The real innovative feature of Sinowal is its watchdog thread. At startup time the main rootkit thread does an analysis of the original port driver. It gets the original filename (identify driver name and then get its Image path from registry), opens and maps it, resolving its IAT and relocations. At this stage we can see the following code:
As we can see, Sinowal evaluates the equation:
newMappedDrv Base Address – orgPortDrv Start Address + orgPortDrv Scsi Dispatch > newMappedDrv Base Address
If the above expression evaluates to FALSE, then the code jumps where a MemFree rootkit procedure is called, with Mapped Driver Base address as first parameter. Indeed in that case, Mapped Driver buffer will be freed.
Otherwise, code follows with another expression evaluation:
newMappedDrv Base Address + newMappedDrv Pe Size > newMappedDrv Base Address – orgPortDrv Start Address + orgPortDrv Scsi Dispatch
Also in this case, if the expression evaluate to FALSE new mapped driver will be freed, otherwise some information will be placed in rootkit global structure:
+ 0x328h – Original Disk port driver SCSI Dispatch Function pointer
+ 0x32ch – New Disk port driver SCSI Dispatch Function pointer
(pointer to IoGetDmaAdapter+155h function, call [HalDispatchTable+0x3c])
+ 0x330h – Disk port driver name rootkit key
+ 0x334h – Rootkit new mapped Disk port driver base address
+ 0x338h – Rootkit new mapped Disk port driver PE size
+ 0x33Ch – Rootkit new mapped Disk port calculated DELTA
Sinowal code analyzes if SCSI Dispatch function address is falling into the mapped driver address space; if not, it means that miniport disk port driver uses Dispatch functions of another one. This could be the case of some SCSI controller miniport drivers that uses Microsoft generic SCSI port driver services (scsiport.sys) to operate correctly. If the mapped driver wasn’t freed, Sinowal watchdog thread uses the IRP_MJ_SCSI function of new mapped driver for all its I/O. In this way, even if you try to rewrite the original MBR or delete rootkit sectors (bypassing hooked disk scsi dispatch function), watchdog thread, each second, checks and replace all of your modifications.
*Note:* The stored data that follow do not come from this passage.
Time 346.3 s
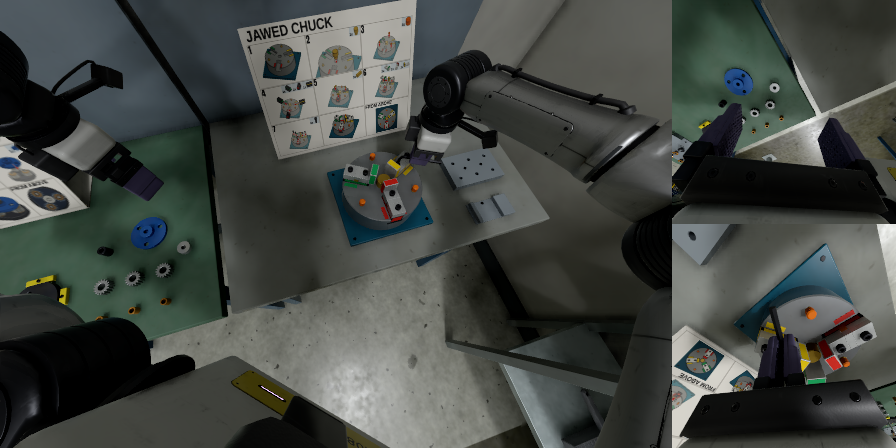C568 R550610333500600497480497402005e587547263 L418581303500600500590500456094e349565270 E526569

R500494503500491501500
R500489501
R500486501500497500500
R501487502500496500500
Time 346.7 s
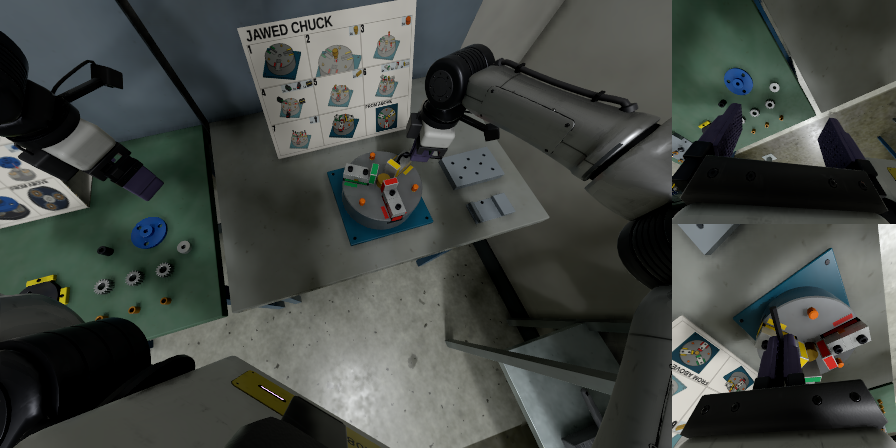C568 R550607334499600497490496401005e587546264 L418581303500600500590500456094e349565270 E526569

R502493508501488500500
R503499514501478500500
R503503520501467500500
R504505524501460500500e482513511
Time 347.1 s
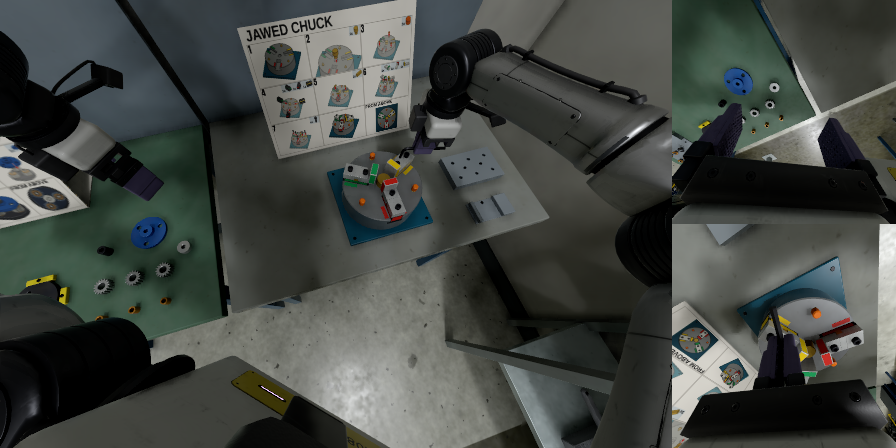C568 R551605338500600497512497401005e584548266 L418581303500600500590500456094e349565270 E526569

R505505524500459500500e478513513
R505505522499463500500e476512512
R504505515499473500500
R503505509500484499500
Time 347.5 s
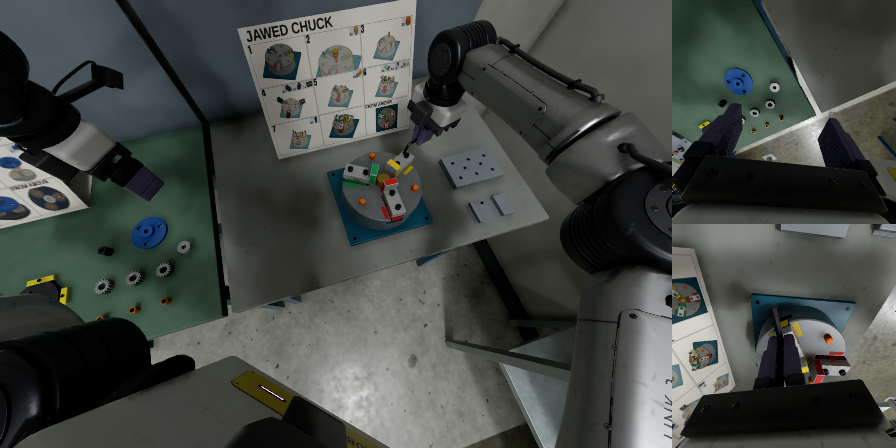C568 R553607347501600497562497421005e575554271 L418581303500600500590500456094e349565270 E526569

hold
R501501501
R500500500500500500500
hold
This new feature is really important, because even if an antirootkit succeed in MBR rewriting and sectors rewriting, Sinowal can still restore all its code.
The last thing to say is that the rootkit’s startup thread frees the mapped driver if it uses another dispatch function. Otherwise it should map and relocate also other modules and this could render the system unstable.
Sinowal rootkit is still active and it’s evolving its code after 4 years. Now it’s implementing a very effective trick to self-protect itself and to make antivirus vendors’s job very difficult. What we should expect in the next release is probably direct hardware I/O? I think that this could be something we should be ready to defeat in some way in the near future.